Trump has a point. Russia can, in theory, “greatly help.” But it probably won’t, at least not “greatly.” It won’t help because Vladimir Putin and his regime don’t think helping America is in their national interest.

Putin, a former ghoul of the KGB, subscribes to a theory of statecraft with deep roots in both Russian and Soviet history.

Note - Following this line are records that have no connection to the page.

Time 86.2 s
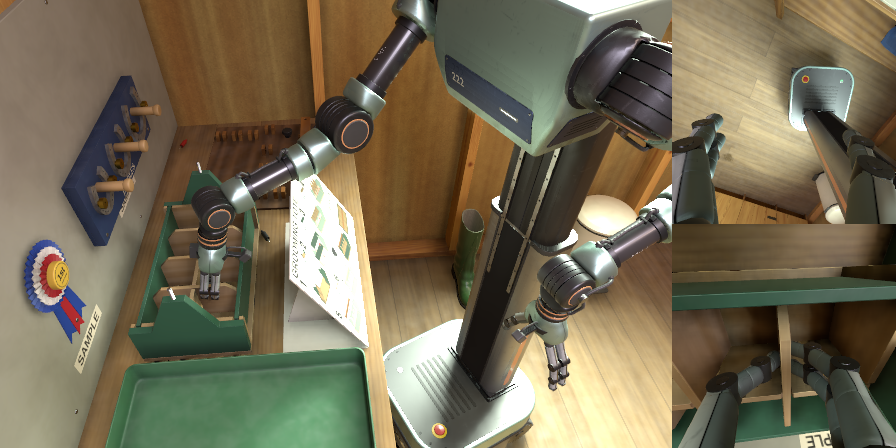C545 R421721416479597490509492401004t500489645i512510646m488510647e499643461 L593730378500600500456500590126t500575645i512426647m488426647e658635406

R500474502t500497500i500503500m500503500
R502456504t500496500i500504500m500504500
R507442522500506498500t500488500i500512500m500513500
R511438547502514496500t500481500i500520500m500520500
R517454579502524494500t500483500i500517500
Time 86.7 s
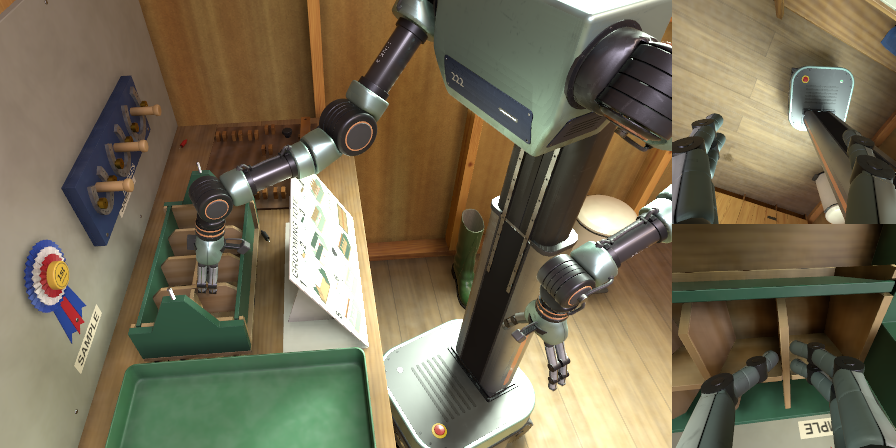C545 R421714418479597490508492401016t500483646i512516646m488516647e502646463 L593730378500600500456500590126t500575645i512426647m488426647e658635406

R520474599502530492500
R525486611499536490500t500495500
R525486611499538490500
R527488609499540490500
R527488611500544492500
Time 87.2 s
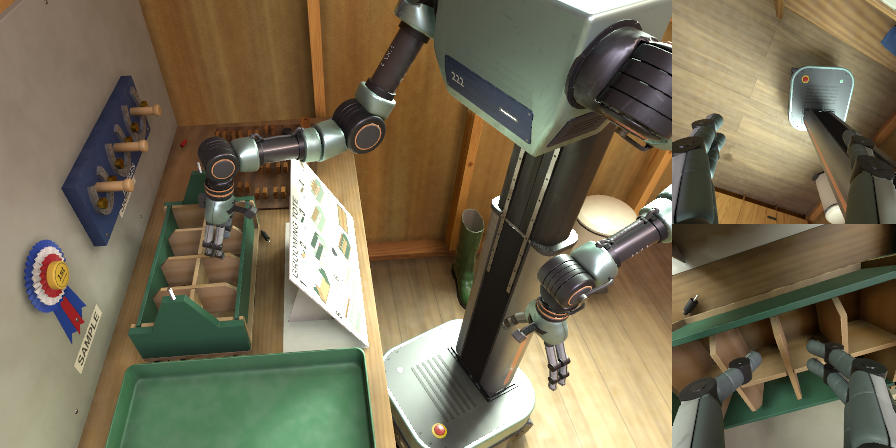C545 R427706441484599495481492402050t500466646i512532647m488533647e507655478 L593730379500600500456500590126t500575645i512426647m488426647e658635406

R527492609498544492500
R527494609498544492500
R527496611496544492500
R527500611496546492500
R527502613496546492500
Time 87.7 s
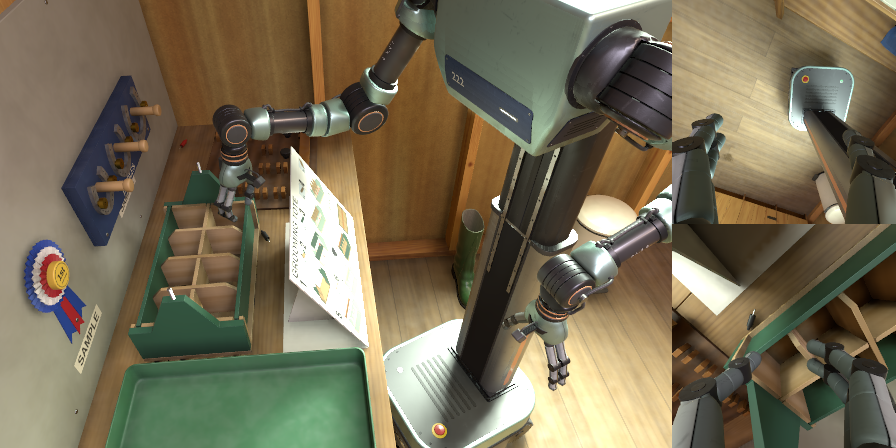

During WWI, Vladimir Lenin advocated “revolutionary defeatism.” The idea was that winning the war was pointless since it was a battle between competing capitalist ruling classes. It would be better if everyone — including Russia — lost. The masses, he hoped, would then wage a civil war to overthrow their masters. The idea was derived in part from 19th-century revolutionary socialist Nikolay Chernyshevsky, who coined the phrase “the worse the better” — which Lenin often quoted.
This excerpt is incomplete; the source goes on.